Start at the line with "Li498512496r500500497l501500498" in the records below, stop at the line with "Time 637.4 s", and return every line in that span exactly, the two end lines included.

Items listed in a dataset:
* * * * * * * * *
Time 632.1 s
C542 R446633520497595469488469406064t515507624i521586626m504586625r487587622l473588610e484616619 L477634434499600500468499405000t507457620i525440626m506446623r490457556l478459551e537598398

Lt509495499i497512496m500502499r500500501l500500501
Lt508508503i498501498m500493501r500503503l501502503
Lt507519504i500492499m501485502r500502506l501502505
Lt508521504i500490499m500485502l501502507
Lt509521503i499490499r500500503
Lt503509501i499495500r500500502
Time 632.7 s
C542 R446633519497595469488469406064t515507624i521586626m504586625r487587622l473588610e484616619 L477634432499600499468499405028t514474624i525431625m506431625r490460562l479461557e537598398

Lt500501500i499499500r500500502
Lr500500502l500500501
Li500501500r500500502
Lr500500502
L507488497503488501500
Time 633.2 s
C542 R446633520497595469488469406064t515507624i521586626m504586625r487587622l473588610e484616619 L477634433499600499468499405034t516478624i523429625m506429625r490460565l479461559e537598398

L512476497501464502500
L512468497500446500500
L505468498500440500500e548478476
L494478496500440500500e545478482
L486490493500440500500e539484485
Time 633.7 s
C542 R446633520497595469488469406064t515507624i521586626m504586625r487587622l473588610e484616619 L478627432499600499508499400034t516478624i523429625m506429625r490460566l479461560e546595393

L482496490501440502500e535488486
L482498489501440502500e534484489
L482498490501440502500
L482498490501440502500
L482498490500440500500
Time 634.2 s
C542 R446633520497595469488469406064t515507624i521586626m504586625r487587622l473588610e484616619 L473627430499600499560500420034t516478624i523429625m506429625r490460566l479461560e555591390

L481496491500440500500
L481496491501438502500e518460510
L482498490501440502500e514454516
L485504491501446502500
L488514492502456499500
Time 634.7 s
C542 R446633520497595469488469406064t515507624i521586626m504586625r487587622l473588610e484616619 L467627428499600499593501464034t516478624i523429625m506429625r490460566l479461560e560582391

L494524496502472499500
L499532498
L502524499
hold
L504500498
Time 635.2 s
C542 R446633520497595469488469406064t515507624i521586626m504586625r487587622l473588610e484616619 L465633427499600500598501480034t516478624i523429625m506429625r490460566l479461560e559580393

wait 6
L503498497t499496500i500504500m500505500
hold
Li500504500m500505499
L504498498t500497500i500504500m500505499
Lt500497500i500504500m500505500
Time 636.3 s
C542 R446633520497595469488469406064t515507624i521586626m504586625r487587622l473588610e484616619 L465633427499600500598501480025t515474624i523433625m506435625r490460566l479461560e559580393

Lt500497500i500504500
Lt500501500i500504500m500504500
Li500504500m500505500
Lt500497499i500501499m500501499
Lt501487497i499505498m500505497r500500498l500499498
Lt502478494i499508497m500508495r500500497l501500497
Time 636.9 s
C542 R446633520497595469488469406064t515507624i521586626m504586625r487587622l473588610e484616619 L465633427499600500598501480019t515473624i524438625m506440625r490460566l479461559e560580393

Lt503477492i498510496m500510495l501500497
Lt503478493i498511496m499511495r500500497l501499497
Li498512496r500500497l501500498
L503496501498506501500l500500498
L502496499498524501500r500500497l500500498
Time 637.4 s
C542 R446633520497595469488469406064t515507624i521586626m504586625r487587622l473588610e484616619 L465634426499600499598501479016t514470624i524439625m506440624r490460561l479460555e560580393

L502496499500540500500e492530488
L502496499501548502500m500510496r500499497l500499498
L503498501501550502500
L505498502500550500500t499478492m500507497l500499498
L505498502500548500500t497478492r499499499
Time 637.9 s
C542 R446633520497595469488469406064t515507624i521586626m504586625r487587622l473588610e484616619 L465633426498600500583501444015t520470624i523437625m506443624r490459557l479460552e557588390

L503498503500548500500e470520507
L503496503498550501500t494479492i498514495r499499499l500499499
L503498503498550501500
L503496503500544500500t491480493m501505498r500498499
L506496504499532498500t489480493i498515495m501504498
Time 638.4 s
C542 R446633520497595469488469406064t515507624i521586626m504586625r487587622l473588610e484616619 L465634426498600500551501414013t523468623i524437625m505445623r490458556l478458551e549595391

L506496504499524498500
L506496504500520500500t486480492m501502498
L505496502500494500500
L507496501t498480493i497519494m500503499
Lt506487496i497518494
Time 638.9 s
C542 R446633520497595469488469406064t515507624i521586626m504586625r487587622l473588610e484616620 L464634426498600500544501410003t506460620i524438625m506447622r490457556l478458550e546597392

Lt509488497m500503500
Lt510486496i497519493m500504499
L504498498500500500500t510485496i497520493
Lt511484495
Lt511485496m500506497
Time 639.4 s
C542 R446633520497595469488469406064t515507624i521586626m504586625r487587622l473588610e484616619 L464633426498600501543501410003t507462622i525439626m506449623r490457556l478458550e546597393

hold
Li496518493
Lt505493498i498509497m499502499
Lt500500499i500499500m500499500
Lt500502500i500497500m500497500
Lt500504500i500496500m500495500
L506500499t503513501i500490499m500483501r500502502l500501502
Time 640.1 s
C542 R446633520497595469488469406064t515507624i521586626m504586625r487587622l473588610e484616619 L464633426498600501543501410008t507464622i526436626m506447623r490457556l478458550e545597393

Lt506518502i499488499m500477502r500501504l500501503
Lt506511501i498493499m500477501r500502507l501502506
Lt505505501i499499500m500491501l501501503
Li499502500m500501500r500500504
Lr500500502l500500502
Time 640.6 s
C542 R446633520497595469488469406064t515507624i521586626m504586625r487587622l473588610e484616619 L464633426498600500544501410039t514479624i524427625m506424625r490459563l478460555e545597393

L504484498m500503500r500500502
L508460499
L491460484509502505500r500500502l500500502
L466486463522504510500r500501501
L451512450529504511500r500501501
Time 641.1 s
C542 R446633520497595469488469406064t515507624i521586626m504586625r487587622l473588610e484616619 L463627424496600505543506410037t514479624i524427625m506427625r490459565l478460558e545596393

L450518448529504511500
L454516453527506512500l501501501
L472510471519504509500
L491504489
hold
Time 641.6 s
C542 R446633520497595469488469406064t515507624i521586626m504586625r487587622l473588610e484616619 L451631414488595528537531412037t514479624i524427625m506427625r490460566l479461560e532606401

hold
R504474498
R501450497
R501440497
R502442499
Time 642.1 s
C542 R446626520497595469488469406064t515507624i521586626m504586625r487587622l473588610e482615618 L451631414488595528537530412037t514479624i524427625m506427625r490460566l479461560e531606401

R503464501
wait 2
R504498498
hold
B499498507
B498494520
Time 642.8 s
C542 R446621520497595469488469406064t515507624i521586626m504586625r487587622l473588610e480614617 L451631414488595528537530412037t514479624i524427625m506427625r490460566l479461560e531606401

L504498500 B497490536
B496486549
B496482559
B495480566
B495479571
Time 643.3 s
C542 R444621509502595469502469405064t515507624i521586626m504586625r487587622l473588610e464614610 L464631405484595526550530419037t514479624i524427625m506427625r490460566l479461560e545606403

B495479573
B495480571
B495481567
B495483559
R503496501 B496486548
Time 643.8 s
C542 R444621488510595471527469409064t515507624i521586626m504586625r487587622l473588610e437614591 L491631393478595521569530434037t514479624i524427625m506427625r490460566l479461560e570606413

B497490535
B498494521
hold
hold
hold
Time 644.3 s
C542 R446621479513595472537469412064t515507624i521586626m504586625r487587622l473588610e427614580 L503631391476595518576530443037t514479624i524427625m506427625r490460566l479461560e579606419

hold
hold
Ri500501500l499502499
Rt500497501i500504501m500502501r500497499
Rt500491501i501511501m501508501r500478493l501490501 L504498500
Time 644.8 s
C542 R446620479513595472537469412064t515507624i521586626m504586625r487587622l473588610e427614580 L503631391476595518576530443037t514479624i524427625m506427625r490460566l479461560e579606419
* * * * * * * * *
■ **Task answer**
Li498512496r500500497l501500498
L503496501498506501500l500500498
L502496499498524501500r500500497l500500498
Time 637.4 s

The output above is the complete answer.